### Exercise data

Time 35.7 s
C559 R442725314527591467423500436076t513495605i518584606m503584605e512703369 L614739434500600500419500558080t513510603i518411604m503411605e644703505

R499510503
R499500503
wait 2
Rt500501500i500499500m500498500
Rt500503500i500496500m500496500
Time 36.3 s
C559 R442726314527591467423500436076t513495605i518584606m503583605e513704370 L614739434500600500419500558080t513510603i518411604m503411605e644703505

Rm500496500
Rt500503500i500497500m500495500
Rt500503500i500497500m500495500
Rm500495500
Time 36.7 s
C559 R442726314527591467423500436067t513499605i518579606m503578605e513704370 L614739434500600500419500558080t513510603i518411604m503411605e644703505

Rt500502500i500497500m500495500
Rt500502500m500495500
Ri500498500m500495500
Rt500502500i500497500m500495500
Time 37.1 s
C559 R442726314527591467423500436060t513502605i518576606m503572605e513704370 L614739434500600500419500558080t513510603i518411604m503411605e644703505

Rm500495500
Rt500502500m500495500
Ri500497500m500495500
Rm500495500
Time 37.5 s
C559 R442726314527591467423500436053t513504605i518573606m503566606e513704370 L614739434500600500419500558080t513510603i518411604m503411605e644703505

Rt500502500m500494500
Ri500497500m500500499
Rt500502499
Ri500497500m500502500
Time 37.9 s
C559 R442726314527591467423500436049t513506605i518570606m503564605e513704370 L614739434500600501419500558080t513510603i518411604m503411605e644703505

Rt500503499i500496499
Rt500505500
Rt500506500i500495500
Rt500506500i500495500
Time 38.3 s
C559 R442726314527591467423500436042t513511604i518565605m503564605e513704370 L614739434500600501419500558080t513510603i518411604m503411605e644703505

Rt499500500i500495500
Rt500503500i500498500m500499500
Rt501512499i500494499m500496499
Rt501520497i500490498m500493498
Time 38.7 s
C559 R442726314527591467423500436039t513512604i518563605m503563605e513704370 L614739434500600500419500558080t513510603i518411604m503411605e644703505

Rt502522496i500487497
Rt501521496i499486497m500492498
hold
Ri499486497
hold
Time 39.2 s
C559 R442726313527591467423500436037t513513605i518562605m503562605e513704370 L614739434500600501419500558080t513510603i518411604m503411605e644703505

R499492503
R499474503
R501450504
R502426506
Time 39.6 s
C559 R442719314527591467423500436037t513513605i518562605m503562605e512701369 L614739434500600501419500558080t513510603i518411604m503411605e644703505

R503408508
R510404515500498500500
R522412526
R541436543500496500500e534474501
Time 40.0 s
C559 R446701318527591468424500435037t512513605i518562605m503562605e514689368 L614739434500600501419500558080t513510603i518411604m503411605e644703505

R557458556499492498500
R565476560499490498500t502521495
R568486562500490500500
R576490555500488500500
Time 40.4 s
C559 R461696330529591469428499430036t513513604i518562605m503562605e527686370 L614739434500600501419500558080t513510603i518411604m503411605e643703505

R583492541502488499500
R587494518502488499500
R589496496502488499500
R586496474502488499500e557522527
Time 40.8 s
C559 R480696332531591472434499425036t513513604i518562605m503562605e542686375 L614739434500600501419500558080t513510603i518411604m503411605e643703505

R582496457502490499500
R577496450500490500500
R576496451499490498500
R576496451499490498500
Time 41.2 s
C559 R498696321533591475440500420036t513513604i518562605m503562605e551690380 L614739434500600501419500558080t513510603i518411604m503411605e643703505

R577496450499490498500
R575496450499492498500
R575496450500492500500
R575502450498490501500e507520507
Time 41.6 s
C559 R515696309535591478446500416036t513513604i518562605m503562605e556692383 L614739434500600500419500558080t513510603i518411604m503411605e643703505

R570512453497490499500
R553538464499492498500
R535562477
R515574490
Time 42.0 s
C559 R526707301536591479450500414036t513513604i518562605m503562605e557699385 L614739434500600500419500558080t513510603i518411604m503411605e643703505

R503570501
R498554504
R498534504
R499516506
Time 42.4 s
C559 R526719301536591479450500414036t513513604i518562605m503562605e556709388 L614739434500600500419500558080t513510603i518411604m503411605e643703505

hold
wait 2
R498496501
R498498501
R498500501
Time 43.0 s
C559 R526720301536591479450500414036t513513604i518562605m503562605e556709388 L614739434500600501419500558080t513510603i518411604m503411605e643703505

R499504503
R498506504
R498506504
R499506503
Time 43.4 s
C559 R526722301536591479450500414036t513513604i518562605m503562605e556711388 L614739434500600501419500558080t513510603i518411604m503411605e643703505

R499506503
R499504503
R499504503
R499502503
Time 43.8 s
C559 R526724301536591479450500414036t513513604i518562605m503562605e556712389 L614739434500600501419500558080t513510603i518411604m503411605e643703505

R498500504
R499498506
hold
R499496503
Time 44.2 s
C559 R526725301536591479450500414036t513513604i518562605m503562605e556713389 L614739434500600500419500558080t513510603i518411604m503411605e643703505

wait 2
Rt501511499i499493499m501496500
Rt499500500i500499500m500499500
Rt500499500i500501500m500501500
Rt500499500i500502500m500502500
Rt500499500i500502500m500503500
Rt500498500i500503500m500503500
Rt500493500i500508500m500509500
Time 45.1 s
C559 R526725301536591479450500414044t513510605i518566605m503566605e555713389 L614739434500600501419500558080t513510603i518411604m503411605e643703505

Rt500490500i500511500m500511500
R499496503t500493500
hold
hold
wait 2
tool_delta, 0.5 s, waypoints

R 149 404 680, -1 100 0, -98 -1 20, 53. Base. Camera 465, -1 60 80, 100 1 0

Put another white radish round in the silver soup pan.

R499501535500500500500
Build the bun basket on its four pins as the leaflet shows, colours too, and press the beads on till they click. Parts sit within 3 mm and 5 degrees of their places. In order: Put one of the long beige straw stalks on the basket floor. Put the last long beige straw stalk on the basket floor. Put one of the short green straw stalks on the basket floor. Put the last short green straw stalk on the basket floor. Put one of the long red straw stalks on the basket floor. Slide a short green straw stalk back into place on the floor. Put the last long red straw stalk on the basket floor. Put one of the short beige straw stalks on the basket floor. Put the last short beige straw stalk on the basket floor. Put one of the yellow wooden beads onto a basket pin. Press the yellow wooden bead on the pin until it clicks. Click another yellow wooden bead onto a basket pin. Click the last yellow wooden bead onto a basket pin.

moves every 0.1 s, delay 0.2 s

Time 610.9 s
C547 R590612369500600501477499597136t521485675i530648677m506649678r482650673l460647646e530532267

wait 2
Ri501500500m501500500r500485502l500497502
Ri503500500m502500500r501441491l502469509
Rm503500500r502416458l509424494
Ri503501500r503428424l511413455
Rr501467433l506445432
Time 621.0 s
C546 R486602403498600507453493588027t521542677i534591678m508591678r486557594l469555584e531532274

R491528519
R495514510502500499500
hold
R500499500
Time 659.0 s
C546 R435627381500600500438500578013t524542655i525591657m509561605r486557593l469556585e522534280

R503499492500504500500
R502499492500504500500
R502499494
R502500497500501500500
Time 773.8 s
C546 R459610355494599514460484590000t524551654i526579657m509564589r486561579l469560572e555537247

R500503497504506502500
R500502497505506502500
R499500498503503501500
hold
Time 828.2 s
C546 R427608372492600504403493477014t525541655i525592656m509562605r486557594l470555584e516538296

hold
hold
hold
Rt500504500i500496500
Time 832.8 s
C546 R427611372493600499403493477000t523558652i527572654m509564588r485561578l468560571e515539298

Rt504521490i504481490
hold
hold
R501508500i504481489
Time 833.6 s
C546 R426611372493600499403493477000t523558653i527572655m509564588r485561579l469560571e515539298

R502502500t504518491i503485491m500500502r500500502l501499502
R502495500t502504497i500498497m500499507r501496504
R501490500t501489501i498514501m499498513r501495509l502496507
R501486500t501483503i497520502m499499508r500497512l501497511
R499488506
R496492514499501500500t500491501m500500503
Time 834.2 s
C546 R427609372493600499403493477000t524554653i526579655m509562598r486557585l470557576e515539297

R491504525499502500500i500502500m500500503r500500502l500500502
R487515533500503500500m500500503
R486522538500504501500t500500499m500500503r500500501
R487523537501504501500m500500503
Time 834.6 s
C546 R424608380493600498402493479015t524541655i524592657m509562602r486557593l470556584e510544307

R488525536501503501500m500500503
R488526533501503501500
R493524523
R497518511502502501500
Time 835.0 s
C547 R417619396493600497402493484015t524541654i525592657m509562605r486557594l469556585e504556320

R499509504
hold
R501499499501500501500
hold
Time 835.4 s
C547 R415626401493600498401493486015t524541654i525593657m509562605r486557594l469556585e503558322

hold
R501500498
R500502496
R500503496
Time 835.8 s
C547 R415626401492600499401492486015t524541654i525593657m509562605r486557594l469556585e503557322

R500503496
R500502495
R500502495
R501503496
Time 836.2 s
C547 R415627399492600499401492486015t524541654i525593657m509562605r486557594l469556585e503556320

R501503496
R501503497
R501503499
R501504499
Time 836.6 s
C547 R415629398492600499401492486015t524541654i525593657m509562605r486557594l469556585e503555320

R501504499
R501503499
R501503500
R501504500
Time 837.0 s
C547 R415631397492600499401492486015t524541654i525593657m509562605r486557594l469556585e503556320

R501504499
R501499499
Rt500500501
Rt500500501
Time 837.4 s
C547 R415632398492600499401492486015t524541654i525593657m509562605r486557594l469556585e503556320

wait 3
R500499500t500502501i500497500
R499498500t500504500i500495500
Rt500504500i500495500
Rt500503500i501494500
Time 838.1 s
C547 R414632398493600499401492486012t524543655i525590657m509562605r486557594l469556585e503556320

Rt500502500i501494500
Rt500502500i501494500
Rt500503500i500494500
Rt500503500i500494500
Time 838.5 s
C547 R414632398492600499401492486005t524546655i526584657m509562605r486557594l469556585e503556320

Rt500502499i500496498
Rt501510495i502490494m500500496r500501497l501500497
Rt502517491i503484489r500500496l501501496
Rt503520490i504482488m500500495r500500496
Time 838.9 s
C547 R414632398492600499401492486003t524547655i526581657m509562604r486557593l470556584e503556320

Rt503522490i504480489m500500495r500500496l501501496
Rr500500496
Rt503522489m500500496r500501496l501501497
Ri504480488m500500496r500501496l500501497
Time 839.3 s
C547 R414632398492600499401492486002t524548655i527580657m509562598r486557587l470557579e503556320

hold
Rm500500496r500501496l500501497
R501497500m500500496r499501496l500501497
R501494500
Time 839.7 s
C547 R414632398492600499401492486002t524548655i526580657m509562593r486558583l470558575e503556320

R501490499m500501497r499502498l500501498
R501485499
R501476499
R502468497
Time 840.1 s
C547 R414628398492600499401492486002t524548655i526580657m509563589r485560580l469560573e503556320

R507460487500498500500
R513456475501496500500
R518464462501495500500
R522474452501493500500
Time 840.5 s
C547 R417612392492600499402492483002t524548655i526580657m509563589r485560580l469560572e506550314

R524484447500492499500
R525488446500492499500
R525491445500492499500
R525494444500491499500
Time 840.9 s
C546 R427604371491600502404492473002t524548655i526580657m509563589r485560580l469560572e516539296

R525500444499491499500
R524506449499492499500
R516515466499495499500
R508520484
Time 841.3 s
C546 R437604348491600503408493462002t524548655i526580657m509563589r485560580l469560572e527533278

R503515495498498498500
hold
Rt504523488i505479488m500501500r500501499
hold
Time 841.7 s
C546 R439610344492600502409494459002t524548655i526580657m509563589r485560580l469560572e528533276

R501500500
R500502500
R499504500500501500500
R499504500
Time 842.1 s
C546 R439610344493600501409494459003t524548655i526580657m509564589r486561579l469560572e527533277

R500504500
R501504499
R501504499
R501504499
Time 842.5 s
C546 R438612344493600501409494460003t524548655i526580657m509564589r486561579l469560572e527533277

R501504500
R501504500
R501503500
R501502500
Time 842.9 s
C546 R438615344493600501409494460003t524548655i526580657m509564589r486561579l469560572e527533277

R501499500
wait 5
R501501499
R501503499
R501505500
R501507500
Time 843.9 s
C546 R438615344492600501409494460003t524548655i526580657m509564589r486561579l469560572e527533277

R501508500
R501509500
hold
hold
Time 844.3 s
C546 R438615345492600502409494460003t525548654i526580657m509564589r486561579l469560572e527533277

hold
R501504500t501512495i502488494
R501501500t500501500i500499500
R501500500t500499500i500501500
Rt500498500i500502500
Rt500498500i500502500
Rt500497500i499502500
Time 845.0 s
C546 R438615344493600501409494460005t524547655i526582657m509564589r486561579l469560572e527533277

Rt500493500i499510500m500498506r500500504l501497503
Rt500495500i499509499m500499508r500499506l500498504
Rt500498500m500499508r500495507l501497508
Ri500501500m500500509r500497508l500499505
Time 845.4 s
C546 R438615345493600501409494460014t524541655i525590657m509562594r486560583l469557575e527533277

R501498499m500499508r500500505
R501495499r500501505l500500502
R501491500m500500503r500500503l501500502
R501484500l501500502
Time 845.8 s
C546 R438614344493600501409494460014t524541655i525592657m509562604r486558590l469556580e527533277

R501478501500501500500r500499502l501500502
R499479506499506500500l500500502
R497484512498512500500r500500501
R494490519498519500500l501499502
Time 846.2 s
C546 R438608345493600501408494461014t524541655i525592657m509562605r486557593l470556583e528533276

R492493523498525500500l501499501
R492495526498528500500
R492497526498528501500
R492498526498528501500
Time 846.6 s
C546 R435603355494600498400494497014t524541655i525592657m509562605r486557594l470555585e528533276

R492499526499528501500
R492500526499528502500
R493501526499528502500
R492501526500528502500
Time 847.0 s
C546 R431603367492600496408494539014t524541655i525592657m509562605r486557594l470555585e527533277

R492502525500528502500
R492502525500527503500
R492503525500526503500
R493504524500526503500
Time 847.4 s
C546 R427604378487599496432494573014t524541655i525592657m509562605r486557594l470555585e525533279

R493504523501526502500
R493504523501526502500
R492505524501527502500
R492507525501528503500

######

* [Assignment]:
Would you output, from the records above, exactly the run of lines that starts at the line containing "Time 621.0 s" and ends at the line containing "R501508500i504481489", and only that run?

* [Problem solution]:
Time 621.0 s
C546 R486602403498600507453493588027t521542677i534591678m508591678r486557594l469555584e531532274

R491528519
R495514510502500499500
hold
R500499500
Time 659.0 s
C546 R435627381500600500438500578013t524542655i525591657m509561605r486557593l469556585e522534280

R503499492500504500500
R502499492500504500500
R502499494
R502500497500501500500
Time 773.8 s
C546 R459610355494599514460484590000t524551654i526579657m509564589r486561579l469560572e555537247

R500503497504506502500
R500502497505506502500
R499500498503503501500
hold
Time 828.2 s
C546 R427608372492600504403493477014t525541655i525592656m509562605r486557594l470555584e516538296

hold
hold
hold
Rt500504500i500496500
Time 832.8 s
C546 R427611372493600499403493477000t523558652i527572654m509564588r485561578l468560571e515539298

Rt504521490i504481490
hold
hold
R501508500i504481489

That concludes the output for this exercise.